Я подождал, но это оказалось все.
— Слушай, парень, у меня нет времени возиться тут с тобой целый вечер. Уполномоченный по западному побережью от кого?
Окровавленный мужчина кивнул, словно понял, что у него нет другого выбора.
— От одной организации восточного побережья. Понимаете?
Я взглянул на Циско. Герб Дэл связан с организованной преступностью восточного побережья? Это казалось надуманным.
— Я-то понимаю, а вот ты, видимо, нет, — ответил я. — Я юрист. Мне нужен прямой ответ. Какой именно организации? У тебя есть ровно пять секунд, прежде чем…
— Он работает на Джоуи Джордано из Бруклина, ясно? Теперь нам крышка, так что иди ты к такой-то матери.
Он отполз назад и плюнул в меня кровью. Пиджак и галстук я оставил в конторе и сейчас, переведя взгляд на свою белую рубашку, увидел, что галстук не прикроет кровавого пятна.
— Это рубашка с монограммой, говнюк!
Внезапно между нами появился Томми-ган, из-за его мощных габаритов я ничего не видел, зато услышал, как его кулак врезался в лицо Говоруна. Когда Томми-ган снова отошел, Говорун плевался уже не только кровью, но и зубами.
— Рубашка с монограммой, парень, — спокойно произнес Томми-ган, словно объясняя жестокость своих действий.
Я выпрямился и сказал:
— Ладно, развяжите их.
Циско и двое «святых» в недоумении уставились на меня.
— Развяжите, — повторил я.
— Ты уверен? — переспросил Циско. — Они вполне могут побежать к этому чертову Кастилле и доложить ему, что мы в курсе.
Я посмотрел на двух распростертых на полу мужчин и покачал головой:
— Не побегут.
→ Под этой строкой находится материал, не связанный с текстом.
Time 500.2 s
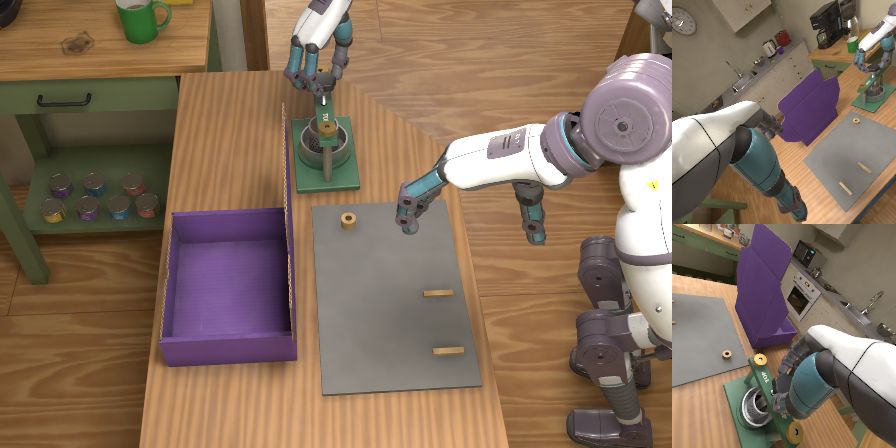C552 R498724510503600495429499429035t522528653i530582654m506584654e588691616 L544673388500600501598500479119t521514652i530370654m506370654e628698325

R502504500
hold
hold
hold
Стоит им сказать, что они проговорились, и скорее всего им конец. Так что развяжите их, и сделаем вид, будто ничего не было. Они слиняют, не успеют у них сойти синяки. На том все и закончится. — Я наклонился к пленникам: — Я ведь прав, да?
— Да, — ответил Говорун, едва шевеля верхней губой, на которой уже начала вспухать шишка величиной с детский стеклянный шарик.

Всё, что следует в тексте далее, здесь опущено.